Local man leaves behind the hustle of the city

When most people get tired of the stress that comes from living in a big city, they usually just whine and complain. Not many move their entire family to a desolate seven-acre area in the middle of a wooded state park. Edgar Chattin did just that.

When Chattin became weary of the city life, he moved his family to the rural area of Wakulla, just south of Tallahassee.

“I got fed up with the consequences of the city,” Chattin said. “A country boy, you can’t take him out of the woods.”

Chattin was a guest speaker for USF’s library celebration of Native American month on Wednesday inside the Grace Allen Room of the Library.

He told of his move from the city to the country and his move from poverty to starting and owning a successful worldwide knife-making business.

Chattin grew up carrying knives in Palm River, now known as Clairmel City.

“My daddy let us tote knives; a knife to a country boy is not a weapon,” Chattin said.

When Chattin was a child, Clairmel was a rural area that was close in proximity to the city of Tampa but very different in culture. People would hunt and grow their own food in Palm River.Andrew Huse, a USF senior archivist, interviewed Chattin for the Library.

“As a kid, he hunted quail, and when the kids would come (home from school) with him, they would talk for days and sometimes years about how his family lived,” Huse said.

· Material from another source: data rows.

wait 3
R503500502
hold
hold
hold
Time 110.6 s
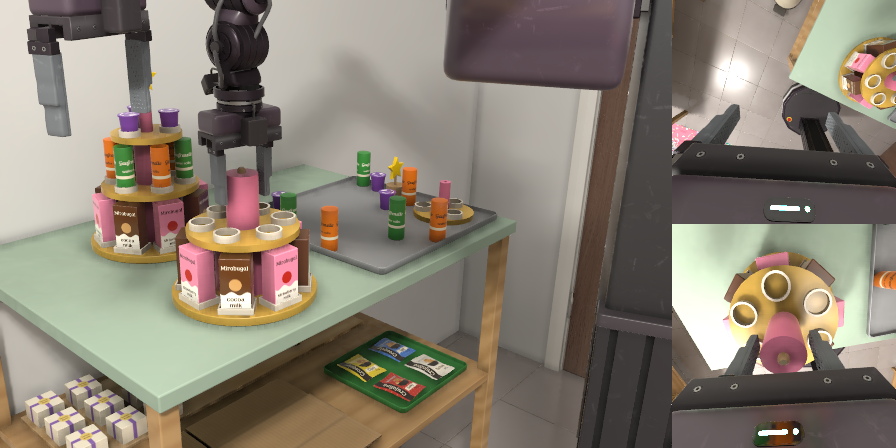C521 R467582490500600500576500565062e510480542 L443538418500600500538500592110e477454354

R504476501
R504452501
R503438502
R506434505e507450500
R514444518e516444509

Added Chattin, “We ate turtles and possums and quails. When I was 14 years old, my mama hardly didn’t see me because I was always in the woods.”

Chattin said that he and his brothers would make their own knives. He always has been and always will be a hunter.

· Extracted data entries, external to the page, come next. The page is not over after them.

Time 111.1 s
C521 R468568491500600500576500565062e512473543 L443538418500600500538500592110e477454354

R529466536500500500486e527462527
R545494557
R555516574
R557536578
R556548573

“We did not have any money, so we would build our own knifes,” Chattin said.

Chattin and his brothers would make not only knives, but also bows, arrows and tomahawks.

Other kids he grew up with would make bows and arrows out of tree branches, but he made them out of steel he found lying around.

As Chattin aged, his life slowly began to assimilate into a city life, working from nine to five as an industrial mechanic.

After his wife passed, he said he could not live his life in the congested city.

He saved for four years, sold everything except his pick-up truck and bought seven acres of land in rural Wakulla.

Chattin said that he would own an archery shop in the town he moved to or would make knives for a living.

When he moved, he said he became very ill and lost all of his money.

“The hospital took some – no all – of my money,” he said.

He used his last $14 to drive to a shop north of Tallahassee to sell knives and tomahawks made from his wife’s vacuum bottom. That was the beginning of his now global business.

He makes knives from old parts normally thrown away. He is best known for making knives from old railroad spikes.

During Chattin’s lecture, he mentioned that he has fashioned knives from the spikes of the oldest railroad in Florida, the St. Marks railroad.

He said that while the historic railroad was being pulled up and replaced by a bike trail, he went to the contractor and bought two trucks that were full of old railroad parts for $150. He joked that he still only has about 30 or 40 thousand spikes left.

It usually takes three days for Chattin to make a knife.

“Celebrities own a lot of my knives,” Chattin said, mentioning that former Sen. Trent Lott owns one.

Chattin has been making knives for more than 19 years and has sold knives in every state and more than a dozen countries around the world. Chattin said that he recently took down his company Web site because the demand for his knives was overwhelming.

“I am retiring now, it seems there is always a lot of work,” Chattin said.